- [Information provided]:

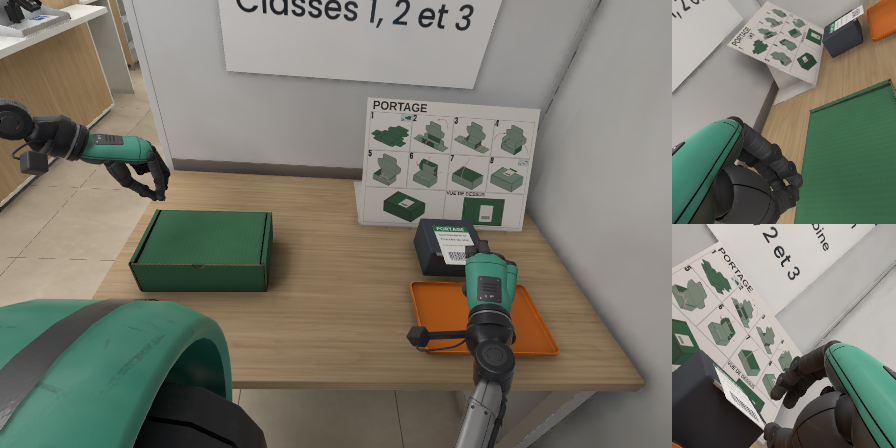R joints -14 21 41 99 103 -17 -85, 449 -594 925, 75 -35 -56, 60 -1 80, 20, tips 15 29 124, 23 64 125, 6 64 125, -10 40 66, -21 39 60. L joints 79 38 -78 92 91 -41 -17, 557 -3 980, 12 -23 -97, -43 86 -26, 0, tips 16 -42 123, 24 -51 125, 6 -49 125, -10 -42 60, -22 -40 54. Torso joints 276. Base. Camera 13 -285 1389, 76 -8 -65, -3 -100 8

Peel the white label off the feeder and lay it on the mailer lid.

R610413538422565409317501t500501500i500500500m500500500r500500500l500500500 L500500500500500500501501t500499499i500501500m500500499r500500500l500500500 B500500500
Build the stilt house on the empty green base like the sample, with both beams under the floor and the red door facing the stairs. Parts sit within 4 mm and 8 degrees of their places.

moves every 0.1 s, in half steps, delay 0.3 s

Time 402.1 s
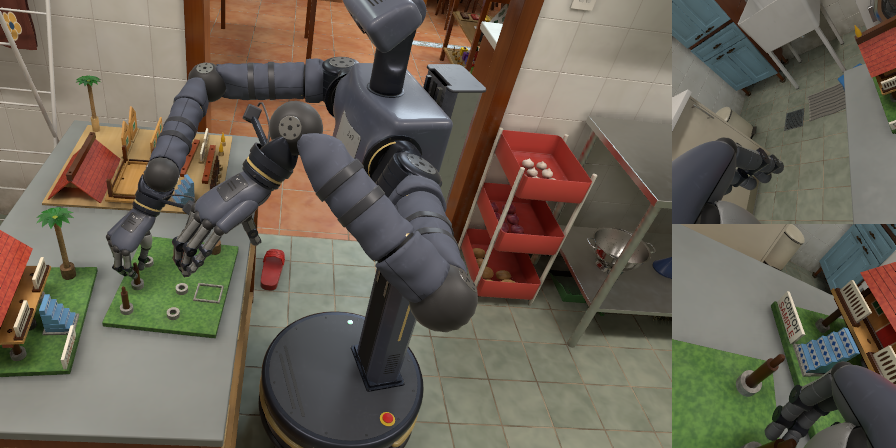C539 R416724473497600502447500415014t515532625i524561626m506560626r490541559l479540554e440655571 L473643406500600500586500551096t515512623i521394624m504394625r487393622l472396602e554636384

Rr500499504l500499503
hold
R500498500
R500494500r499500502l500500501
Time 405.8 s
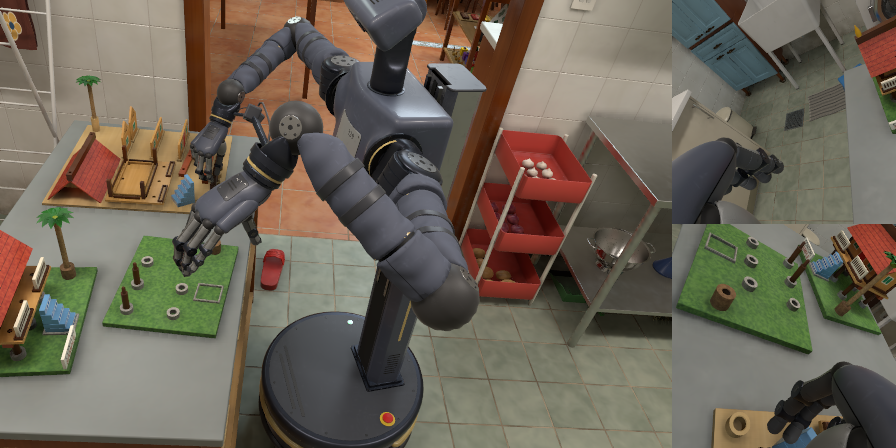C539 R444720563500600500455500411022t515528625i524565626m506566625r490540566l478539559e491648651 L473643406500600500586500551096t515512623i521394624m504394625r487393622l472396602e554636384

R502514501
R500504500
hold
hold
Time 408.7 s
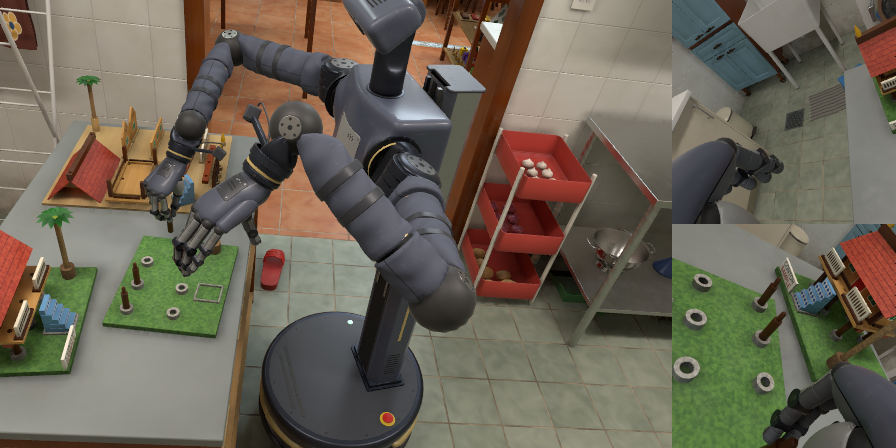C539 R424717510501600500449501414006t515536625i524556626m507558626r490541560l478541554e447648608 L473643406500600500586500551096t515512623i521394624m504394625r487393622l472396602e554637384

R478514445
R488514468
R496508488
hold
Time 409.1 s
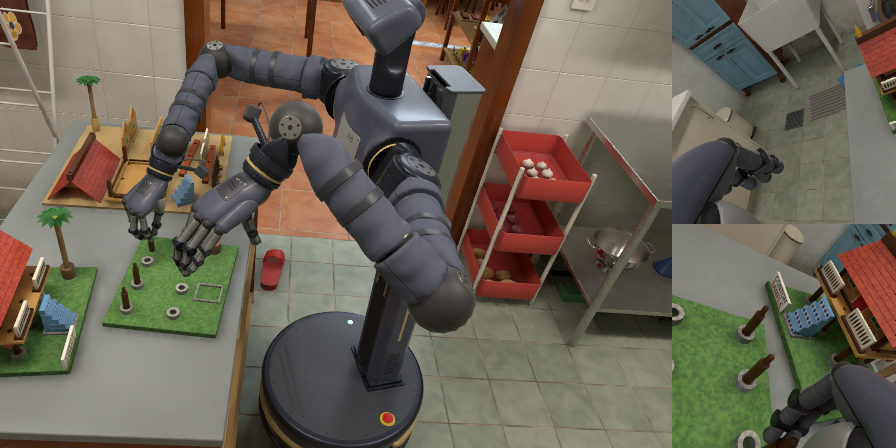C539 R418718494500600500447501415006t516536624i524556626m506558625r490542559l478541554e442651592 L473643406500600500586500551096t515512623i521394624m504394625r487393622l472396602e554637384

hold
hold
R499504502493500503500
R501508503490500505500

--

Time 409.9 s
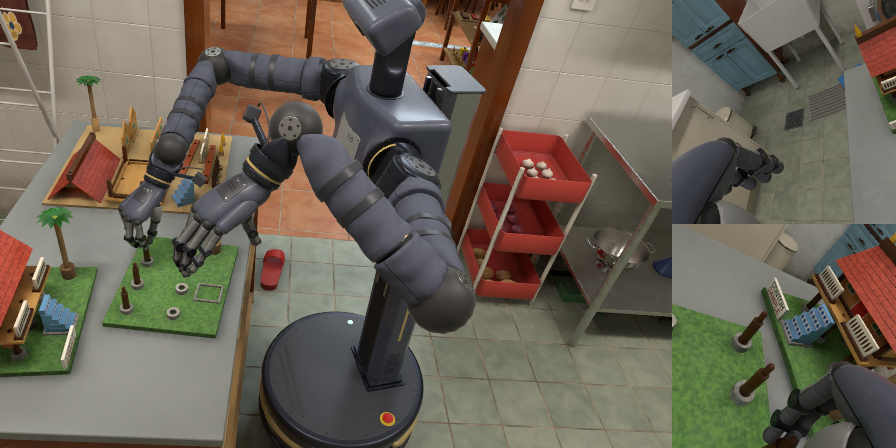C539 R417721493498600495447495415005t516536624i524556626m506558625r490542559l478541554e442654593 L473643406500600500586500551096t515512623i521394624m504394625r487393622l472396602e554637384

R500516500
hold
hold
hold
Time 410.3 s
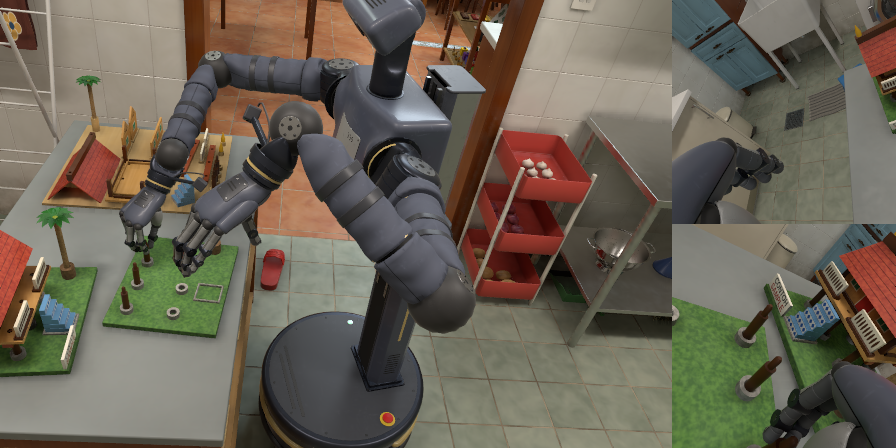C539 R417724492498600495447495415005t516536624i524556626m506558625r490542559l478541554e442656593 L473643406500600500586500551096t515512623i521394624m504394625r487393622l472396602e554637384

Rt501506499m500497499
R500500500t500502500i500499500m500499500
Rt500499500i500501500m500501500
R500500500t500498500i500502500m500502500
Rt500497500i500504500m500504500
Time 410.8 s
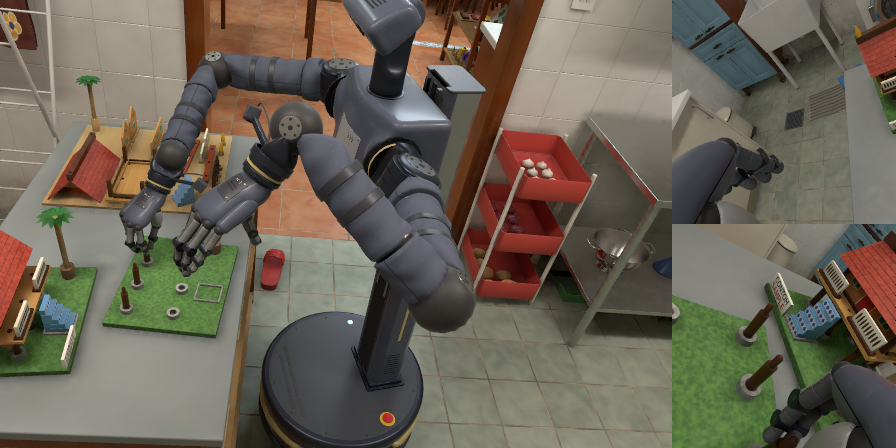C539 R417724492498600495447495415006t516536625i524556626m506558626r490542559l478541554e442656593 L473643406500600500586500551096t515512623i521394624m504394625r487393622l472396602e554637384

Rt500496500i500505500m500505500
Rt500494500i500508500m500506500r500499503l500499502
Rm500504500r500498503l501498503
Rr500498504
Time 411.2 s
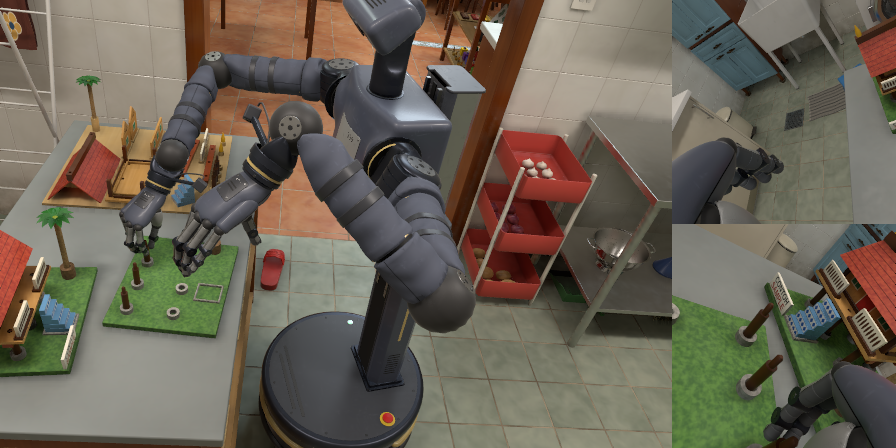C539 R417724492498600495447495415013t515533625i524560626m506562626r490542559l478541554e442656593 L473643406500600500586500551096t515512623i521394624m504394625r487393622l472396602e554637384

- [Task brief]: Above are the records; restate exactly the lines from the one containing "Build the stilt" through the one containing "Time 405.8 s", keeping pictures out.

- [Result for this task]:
Build the stilt house on the empty green base like the sample, with both beams under the floor and the red door facing the stairs. Parts sit within 4 mm and 8 degrees of their places.

moves every 0.1 s, in half steps, delay 0.3 s

Time 402.1 s
C539 R416724473497600502447500415014t515532625i524561626m506560626r490541559l479540554e440655571 L473643406500600500586500551096t515512623i521394624m504394625r487393622l472396602e554636384

Rr500499504l500499503
hold
R500498500
R500494500r499500502l500500501
Time 405.8 s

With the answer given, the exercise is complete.